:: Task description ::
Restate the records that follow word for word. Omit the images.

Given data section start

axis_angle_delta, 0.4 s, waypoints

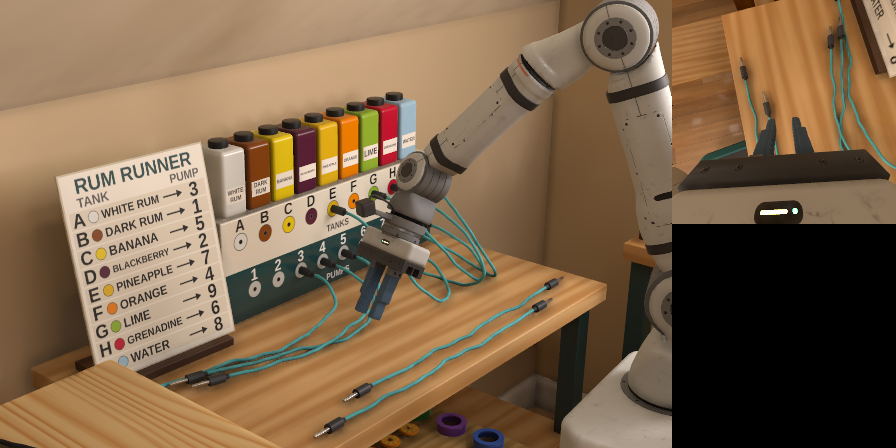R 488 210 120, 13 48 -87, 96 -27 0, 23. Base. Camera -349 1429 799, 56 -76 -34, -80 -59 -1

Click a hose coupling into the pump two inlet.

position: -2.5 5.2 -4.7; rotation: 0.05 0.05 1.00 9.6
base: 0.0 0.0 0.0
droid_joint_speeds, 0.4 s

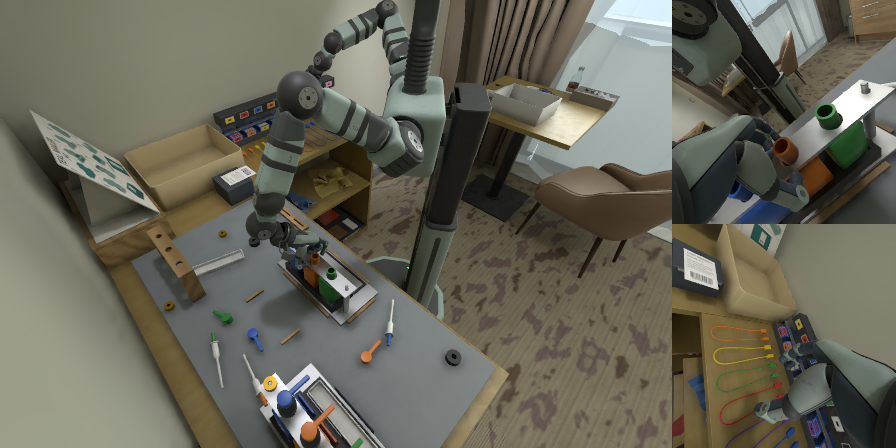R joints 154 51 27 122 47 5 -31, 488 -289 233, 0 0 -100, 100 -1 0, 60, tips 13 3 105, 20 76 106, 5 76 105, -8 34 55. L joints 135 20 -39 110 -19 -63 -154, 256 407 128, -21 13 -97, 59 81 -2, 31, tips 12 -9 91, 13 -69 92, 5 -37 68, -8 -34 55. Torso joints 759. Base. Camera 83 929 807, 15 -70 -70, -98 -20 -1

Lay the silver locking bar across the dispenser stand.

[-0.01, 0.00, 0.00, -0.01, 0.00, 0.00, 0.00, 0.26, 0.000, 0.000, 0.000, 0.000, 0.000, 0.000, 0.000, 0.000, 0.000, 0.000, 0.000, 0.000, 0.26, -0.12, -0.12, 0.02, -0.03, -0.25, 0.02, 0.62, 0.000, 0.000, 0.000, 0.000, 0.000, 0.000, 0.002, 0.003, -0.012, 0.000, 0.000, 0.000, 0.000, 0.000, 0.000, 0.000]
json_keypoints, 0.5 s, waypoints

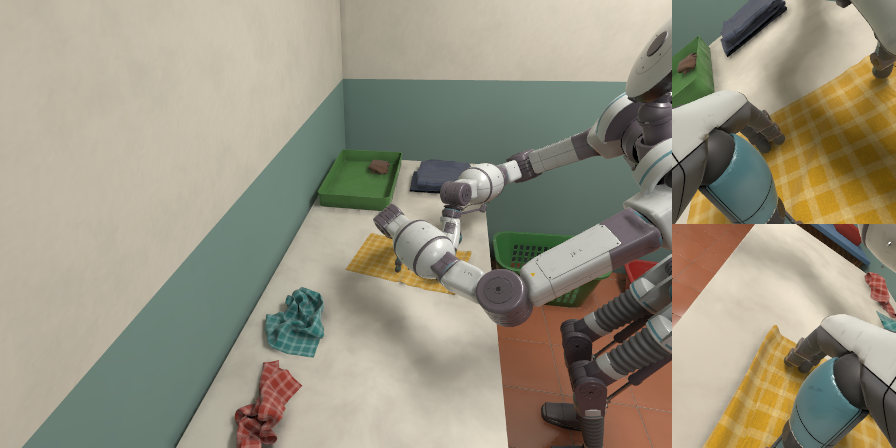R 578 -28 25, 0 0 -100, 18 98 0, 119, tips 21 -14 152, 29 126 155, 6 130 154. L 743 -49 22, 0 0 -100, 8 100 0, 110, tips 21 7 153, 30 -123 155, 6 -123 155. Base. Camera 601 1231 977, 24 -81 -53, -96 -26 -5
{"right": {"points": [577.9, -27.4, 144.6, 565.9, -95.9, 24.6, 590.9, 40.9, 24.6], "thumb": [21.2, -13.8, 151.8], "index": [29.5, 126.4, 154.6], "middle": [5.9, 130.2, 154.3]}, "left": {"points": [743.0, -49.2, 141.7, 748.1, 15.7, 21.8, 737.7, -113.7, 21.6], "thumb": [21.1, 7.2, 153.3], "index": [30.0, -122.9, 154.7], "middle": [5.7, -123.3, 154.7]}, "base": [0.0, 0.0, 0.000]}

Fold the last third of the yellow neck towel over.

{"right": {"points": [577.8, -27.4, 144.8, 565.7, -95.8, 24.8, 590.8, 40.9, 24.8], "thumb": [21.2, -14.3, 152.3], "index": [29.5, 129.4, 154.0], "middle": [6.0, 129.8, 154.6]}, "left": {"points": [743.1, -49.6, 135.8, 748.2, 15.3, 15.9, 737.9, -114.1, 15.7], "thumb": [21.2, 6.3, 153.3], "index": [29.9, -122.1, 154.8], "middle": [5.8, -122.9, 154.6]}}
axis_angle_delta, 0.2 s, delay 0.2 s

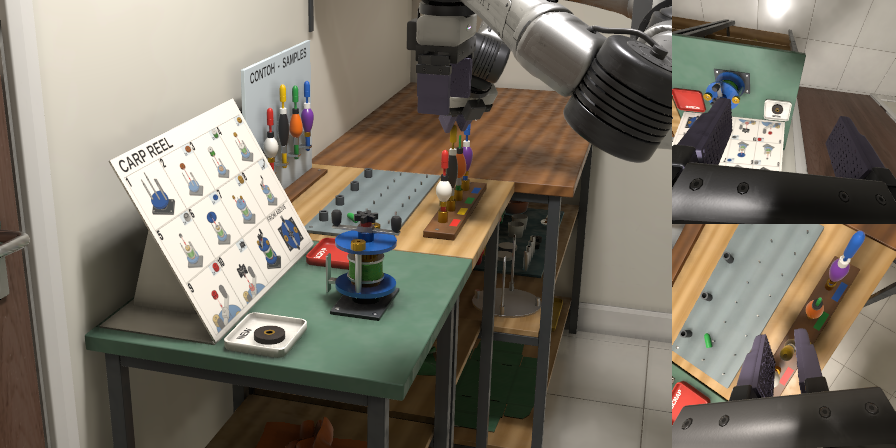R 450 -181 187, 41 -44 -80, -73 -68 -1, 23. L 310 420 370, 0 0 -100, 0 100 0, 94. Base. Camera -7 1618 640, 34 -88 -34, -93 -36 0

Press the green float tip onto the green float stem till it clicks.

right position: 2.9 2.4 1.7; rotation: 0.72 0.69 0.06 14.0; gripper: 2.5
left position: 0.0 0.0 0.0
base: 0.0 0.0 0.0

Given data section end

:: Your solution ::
axis_angle_delta, 0.4 s, waypoints

R 488 210 120, 13 48 -87, 96 -27 0, 23. Base. Camera -349 1429 799, 56 -76 -34, -80 -59 -1

Click a hose coupling into the pump two inlet.

position: -2.5 5.2 -4.7; rotation: 0.05 0.05 1.00 9.6
base: 0.0 0.0 0.0
droid_joint_speeds, 0.4 s

R joints 154 51 27 122 47 5 -31, 488 -289 233, 0 0 -100, 100 -1 0, 60, tips 13 3 105, 20 76 106, 5 76 105, -8 34 55. L joints 135 20 -39 110 -19 -63 -154, 256 407 128, -21 13 -97, 59 81 -2, 31, tips 12 -9 91, 13 -69 92, 5 -37 68, -8 -34 55. Torso joints 759. Base. Camera 83 929 807, 15 -70 -70, -98 -20 -1

Lay the silver locking bar across the dispenser stand.

[-0.01, 0.00, 0.00, -0.01, 0.00, 0.00, 0.00, 0.26, 0.000, 0.000, 0.000, 0.000, 0.000, 0.000, 0.000, 0.000, 0.000, 0.000, 0.000, 0.000, 0.26, -0.12, -0.12, 0.02, -0.03, -0.25, 0.02, 0.62, 0.000, 0.000, 0.000, 0.000, 0.000, 0.000, 0.002, 0.003, -0.012, 0.000, 0.000, 0.000, 0.000, 0.000, 0.000, 0.000]
json_keypoints, 0.5 s, waypoints

R 578 -28 25, 0 0 -100, 18 98 0, 119, tips 21 -14 152, 29 126 155, 6 130 154. L 743 -49 22, 0 0 -100, 8 100 0, 110, tips 21 7 153, 30 -123 155, 6 -123 155. Base. Camera 601 1231 977, 24 -81 -53, -96 -26 -5
{"right": {"points": [577.9, -27.4, 144.6, 565.9, -95.9, 24.6, 590.9, 40.9, 24.6], "thumb": [21.2, -13.8, 151.8], "index": [29.5, 126.4, 154.6], "middle": [5.9, 130.2, 154.3]}, "left": {"points": [743.0, -49.2, 141.7, 748.1, 15.7, 21.8, 737.7, -113.7, 21.6], "thumb": [21.1, 7.2, 153.3], "index": [30.0, -122.9, 154.7], "middle": [5.7, -123.3, 154.7]}, "base": [0.0, 0.0, 0.000]}

Fold the last third of the yellow neck towel over.

{"right": {"points": [577.8, -27.4, 144.8, 565.7, -95.8, 24.8, 590.8, 40.9, 24.8], "thumb": [21.2, -14.3, 152.3], "index": [29.5, 129.4, 154.0], "middle": [6.0, 129.8, 154.6]}, "left": {"points": [743.1, -49.6, 135.8, 748.2, 15.3, 15.9, 737.9, -114.1, 15.7], "thumb": [21.2, 6.3, 153.3], "index": [29.9, -122.1, 154.8], "middle": [5.8, -122.9, 154.6]}}
axis_angle_delta, 0.2 s, delay 0.2 s

R 450 -181 187, 41 -44 -80, -73 -68 -1, 23. L 310 420 370, 0 0 -100, 0 100 0, 94. Base. Camera -7 1618 640, 34 -88 -34, -93 -36 0

Press the green float tip onto the green float stem till it clicks.

right position: 2.9 2.4 1.7; rotation: 0.72 0.69 0.06 14.0; gripper: 2.5
left position: 0.0 0.0 0.0
base: 0.0 0.0 0.0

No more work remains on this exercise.